If there’s one thing the European Union can’t be accused of lacking, it’s ambition. Now we’re adding another deadline to the many the EU has already set for itself and the Member States. Although this time it’s a virtual – or even imaginary – one, put in place specifically for this year’s Masters of Digital event.
Organised by DIGITALEUROPE, the leading industry body that represents over 45,000 digital companies across Europe, Masters of Digital 2024 has as its main theme “Europe 2030: A Digital Powerhouse”. This visionary event will provide a platform for policymakers, industry leaders and experts to discuss and chart a course for Europe’s digital transformation as we approach 2030.
One of those industry leaders, our very own Chief Technology Officer, Mohammed Sijelmassi, will take part in a panel discussion on this topic. In the run-up to the event, which takes place on 21 February, we spoke with another expert on all things EU – our colleague Bridget Cosgrave.
As Sopra Steria’s Public Policy Advisor, what do you feel is needed to turn the EU into a digital powerhouse by 2030?
“There’s a lot we could discuss here, to be honest. But let’s focus, for convenience sake, on the fact that the EU wants to reach a 75% adoption rate of AI, cloud and big data technologies by 2030. That’s a highly ambitious target which, if reached, would definitely turn our European Union into a digital powerhouse.
“One way of reaching that target is by having the public sector – at all levels, not just the European one – set the example for the private sector. By actively adopting all those digital technologies and revving up their own digital transformation, our public administrations at central, regional and local level would be creating a leverage effect for the European economy and population as a whole.
“The importance of the public sector in creating that effect should not be underestimated. As the EU itself has calculated, the administrations that are managing our public sector are responsible for about half of EU GDP – 51.5%, to be precise. They also employ around 21% of our EU workforce. They account for 19.8% of EU total gross value added.
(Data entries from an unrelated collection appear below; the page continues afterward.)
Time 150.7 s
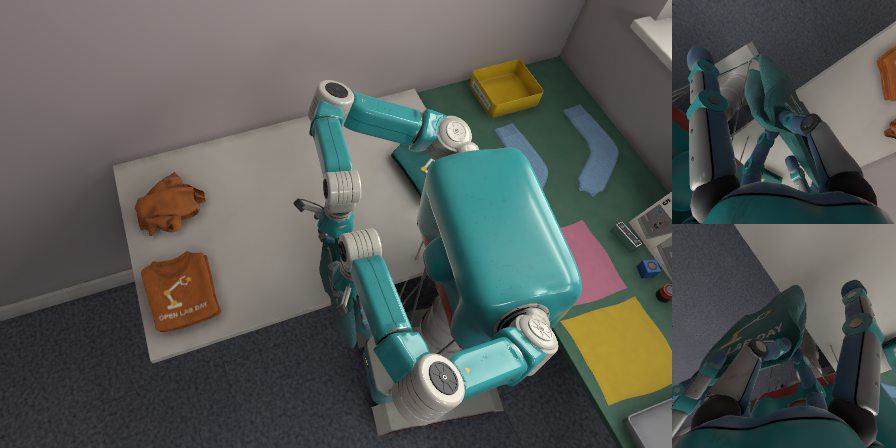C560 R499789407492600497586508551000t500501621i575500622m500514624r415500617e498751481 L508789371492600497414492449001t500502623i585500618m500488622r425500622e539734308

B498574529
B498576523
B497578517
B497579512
And every year they create a market worth about €670 billion through contracts for public works and supply. And let’s not forget that they also have the means to invest in all those new technologies that support and drive their digital transformation, as public administrations directly control about one-third of the EU budget.”
To elaborate on your point, could you give us a concrete illustration of a government leading by example in the adoption of digital technology?
“Certainly. And we don’t even have to look very far. Our own federal government here in Belgium, which currently holds the Presidency of the Council of the EU, has invested in a new state-of-the-art e-procurement platform. It was successfully delivered last September to Belgium’s Federal Public Service Policy and Support, better known as FPS BOSA, by its business and technology consulting partner Tobania, who officially joined Sopra Steria in March of last year.
“The new e-platform, which is used intensively by public sector buyers and private companies, really serves as an enabler for all levels of government in Belgium. By using a platform like this, you become far more effective at aligning your public procurement practices to your policy objectives or the KPIs you’ve set for your green transition, for instance. That’s why we would like to see more Member States adopting an electronic public procurement platform. Better yet, we’d like to see such platforms implemented as a multi-country project, an approach that the European Commission is actively encouraging at the moment. We believe this would definitely help the EU to reach its target of 75% adoption of new digital technologies and truly become a digital powerhouse.
“Belgium’s new e-procurement platform is a perfect illustration of the digital transformation of the public sector and the many benefits that transformation can bring – not only through increased efficiency but also by enabling compliance with regulatory obligations. Because new regulations are constantly coming, especially from the EU, and the real challenge often lies in getting all that new legislation implemented on time.
“In fact, during the current mandate of the European Commission and Parliament, there has been such a tremendous focus on passing new legislation that both the public and the private sectors in many Member States have struggled to absorb it all. That’s why, going forward, the focus will probably shift more towards implementation and user adoption. That also means upskilling and reskilling your public sector workforce. But that’s another challenge altogether, which we should save for another occasion, I guess.”